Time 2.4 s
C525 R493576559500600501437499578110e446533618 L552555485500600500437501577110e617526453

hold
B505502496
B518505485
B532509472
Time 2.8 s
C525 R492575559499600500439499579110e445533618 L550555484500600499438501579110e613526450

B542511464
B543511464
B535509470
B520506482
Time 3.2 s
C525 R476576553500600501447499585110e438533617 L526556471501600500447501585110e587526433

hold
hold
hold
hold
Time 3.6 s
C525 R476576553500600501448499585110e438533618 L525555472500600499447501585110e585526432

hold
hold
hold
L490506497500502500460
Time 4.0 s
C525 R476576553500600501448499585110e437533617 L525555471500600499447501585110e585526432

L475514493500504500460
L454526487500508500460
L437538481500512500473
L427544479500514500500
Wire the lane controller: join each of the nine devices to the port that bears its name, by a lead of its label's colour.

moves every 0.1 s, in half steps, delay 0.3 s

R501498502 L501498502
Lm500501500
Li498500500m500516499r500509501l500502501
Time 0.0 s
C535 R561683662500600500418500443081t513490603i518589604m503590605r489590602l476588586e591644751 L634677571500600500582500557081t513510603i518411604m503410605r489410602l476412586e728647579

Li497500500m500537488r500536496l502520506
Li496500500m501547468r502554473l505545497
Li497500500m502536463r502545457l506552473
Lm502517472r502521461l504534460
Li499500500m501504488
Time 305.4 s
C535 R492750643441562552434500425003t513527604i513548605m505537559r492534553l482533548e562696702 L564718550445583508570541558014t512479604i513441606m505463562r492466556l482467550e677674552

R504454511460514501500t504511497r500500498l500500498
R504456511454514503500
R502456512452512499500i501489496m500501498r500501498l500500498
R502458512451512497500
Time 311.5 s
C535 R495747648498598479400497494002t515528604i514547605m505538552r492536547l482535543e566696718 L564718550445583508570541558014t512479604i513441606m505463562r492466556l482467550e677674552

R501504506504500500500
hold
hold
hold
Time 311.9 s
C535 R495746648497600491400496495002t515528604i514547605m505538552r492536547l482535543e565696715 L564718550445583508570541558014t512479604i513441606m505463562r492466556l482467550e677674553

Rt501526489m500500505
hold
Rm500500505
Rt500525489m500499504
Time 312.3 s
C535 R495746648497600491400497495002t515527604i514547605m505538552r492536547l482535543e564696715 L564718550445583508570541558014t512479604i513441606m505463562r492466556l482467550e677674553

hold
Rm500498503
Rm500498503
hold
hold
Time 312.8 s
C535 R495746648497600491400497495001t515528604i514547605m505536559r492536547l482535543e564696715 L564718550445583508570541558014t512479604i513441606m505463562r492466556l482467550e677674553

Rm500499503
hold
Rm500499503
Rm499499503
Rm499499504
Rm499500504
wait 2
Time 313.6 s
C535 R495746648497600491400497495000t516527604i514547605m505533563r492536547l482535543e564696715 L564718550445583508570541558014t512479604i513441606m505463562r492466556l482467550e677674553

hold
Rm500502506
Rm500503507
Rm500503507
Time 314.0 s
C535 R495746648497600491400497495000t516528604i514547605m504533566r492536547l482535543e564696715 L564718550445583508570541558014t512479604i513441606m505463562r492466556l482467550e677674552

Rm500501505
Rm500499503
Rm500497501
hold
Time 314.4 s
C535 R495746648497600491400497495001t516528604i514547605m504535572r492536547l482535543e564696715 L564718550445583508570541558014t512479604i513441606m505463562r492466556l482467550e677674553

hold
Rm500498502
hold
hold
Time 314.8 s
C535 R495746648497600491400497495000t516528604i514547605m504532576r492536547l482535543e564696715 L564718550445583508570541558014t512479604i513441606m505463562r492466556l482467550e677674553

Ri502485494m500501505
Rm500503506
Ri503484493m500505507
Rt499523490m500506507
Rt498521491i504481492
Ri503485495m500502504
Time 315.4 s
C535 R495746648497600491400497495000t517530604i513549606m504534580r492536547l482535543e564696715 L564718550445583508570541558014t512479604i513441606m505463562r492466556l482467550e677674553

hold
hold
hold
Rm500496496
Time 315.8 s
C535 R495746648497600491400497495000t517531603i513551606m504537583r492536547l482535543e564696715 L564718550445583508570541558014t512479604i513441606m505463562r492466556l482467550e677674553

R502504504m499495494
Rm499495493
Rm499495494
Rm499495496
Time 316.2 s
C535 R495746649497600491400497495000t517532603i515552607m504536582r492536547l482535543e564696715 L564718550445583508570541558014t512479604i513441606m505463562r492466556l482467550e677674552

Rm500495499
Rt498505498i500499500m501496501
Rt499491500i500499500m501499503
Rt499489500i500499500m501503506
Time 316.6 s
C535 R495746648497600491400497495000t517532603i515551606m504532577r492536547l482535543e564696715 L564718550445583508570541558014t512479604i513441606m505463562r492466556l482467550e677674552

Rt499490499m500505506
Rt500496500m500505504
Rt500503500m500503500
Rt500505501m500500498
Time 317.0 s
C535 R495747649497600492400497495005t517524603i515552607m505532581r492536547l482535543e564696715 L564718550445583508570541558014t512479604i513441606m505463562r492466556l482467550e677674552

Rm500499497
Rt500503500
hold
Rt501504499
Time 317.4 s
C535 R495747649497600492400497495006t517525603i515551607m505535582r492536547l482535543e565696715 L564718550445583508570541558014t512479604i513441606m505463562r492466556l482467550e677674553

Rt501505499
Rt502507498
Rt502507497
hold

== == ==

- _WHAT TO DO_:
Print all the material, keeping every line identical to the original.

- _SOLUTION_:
Time 2.4 s
C525 R493576559500600501437499578110e446533618 L552555485500600500437501577110e617526453

hold
B505502496
B518505485
B532509472
Time 2.8 s
C525 R492575559499600500439499579110e445533618 L550555484500600499438501579110e613526450

B542511464
B543511464
B535509470
B520506482
Time 3.2 s
C525 R476576553500600501447499585110e438533617 L526556471501600500447501585110e587526433

hold
hold
hold
hold
Time 3.6 s
C525 R476576553500600501448499585110e438533618 L525555472500600499447501585110e585526432

hold
hold
hold
L490506497500502500460
Time 4.0 s
C525 R476576553500600501448499585110e437533617 L525555471500600499447501585110e585526432

L475514493500504500460
L454526487500508500460
L437538481500512500473
L427544479500514500500
Wire the lane controller: join each of the nine devices to the port that bears its name, by a lead of its label's colour.

moves every 0.1 s, in half steps, delay 0.3 s

R501498502 L501498502
Lm500501500
Li498500500m500516499r500509501l500502501
Time 0.0 s
C535 R561683662500600500418500443081t513490603i518589604m503590605r489590602l476588586e591644751 L634677571500600500582500557081t513510603i518411604m503410605r489410602l476412586e728647579

Li497500500m500537488r500536496l502520506
Li496500500m501547468r502554473l505545497
Li497500500m502536463r502545457l506552473
Lm502517472r502521461l504534460
Li499500500m501504488
Time 305.4 s
C535 R492750643441562552434500425003t513527604i513548605m505537559r492534553l482533548e562696702 L564718550445583508570541558014t512479604i513441606m505463562r492466556l482467550e677674552

R504454511460514501500t504511497r500500498l500500498
R504456511454514503500
R502456512452512499500i501489496m500501498r500501498l500500498
R502458512451512497500
Time 311.5 s
C535 R495747648498598479400497494002t515528604i514547605m505538552r492536547l482535543e566696718 L564718550445583508570541558014t512479604i513441606m505463562r492466556l482467550e677674552

R501504506504500500500
hold
hold
hold
Time 311.9 s
C535 R495746648497600491400496495002t515528604i514547605m505538552r492536547l482535543e565696715 L564718550445583508570541558014t512479604i513441606m505463562r492466556l482467550e677674553

Rt501526489m500500505
hold
Rm500500505
Rt500525489m500499504
Time 312.3 s
C535 R495746648497600491400497495002t515527604i514547605m505538552r492536547l482535543e564696715 L564718550445583508570541558014t512479604i513441606m505463562r492466556l482467550e677674553

hold
Rm500498503
Rm500498503
hold
hold
Time 312.8 s
C535 R495746648497600491400497495001t515528604i514547605m505536559r492536547l482535543e564696715 L564718550445583508570541558014t512479604i513441606m505463562r492466556l482467550e677674553

Rm500499503
hold
Rm500499503
Rm499499503
Rm499499504
Rm499500504
wait 2
Time 313.6 s
C535 R495746648497600491400497495000t516527604i514547605m505533563r492536547l482535543e564696715 L564718550445583508570541558014t512479604i513441606m505463562r492466556l482467550e677674553

hold
Rm500502506
Rm500503507
Rm500503507
Time 314.0 s
C535 R495746648497600491400497495000t516528604i514547605m504533566r492536547l482535543e564696715 L564718550445583508570541558014t512479604i513441606m505463562r492466556l482467550e677674552

Rm500501505
Rm500499503
Rm500497501
hold
Time 314.4 s
C535 R495746648497600491400497495001t516528604i514547605m504535572r492536547l482535543e564696715 L564718550445583508570541558014t512479604i513441606m505463562r492466556l482467550e677674553

hold
Rm500498502
hold
hold
Time 314.8 s
C535 R495746648497600491400497495000t516528604i514547605m504532576r492536547l482535543e564696715 L564718550445583508570541558014t512479604i513441606m505463562r492466556l482467550e677674553

Ri502485494m500501505
Rm500503506
Ri503484493m500505507
Rt499523490m500506507
Rt498521491i504481492
Ri503485495m500502504
Time 315.4 s
C535 R495746648497600491400497495000t517530604i513549606m504534580r492536547l482535543e564696715 L564718550445583508570541558014t512479604i513441606m505463562r492466556l482467550e677674553

hold
hold
hold
Rm500496496
Time 315.8 s
C535 R495746648497600491400497495000t517531603i513551606m504537583r492536547l482535543e564696715 L564718550445583508570541558014t512479604i513441606m505463562r492466556l482467550e677674553

R502504504m499495494
Rm499495493
Rm499495494
Rm499495496
Time 316.2 s
C535 R495746649497600491400497495000t517532603i515552607m504536582r492536547l482535543e564696715 L564718550445583508570541558014t512479604i513441606m505463562r492466556l482467550e677674552

Rm500495499
Rt498505498i500499500m501496501
Rt499491500i500499500m501499503
Rt499489500i500499500m501503506
Time 316.6 s
C535 R495746648497600491400497495000t517532603i515551606m504532577r492536547l482535543e564696715 L564718550445583508570541558014t512479604i513441606m505463562r492466556l482467550e677674552

Rt499490499m500505506
Rt500496500m500505504
Rt500503500m500503500
Rt500505501m500500498
Time 317.0 s
C535 R495747649497600492400497495005t517524603i515552607m505532581r492536547l482535543e564696715 L564718550445583508570541558014t512479604i513441606m505463562r492466556l482467550e677674552

Rm500499497
Rt500503500
hold
Rt501504499
Time 317.4 s
C535 R495747649497600492400497495006t517525603i515551607m505535582r492536547l482535543e565696715 L564718550445583508570541558014t512479604i513441606m505463562r492466556l482467550e677674553

Rt501505499
Rt502507498
Rt502507497
hold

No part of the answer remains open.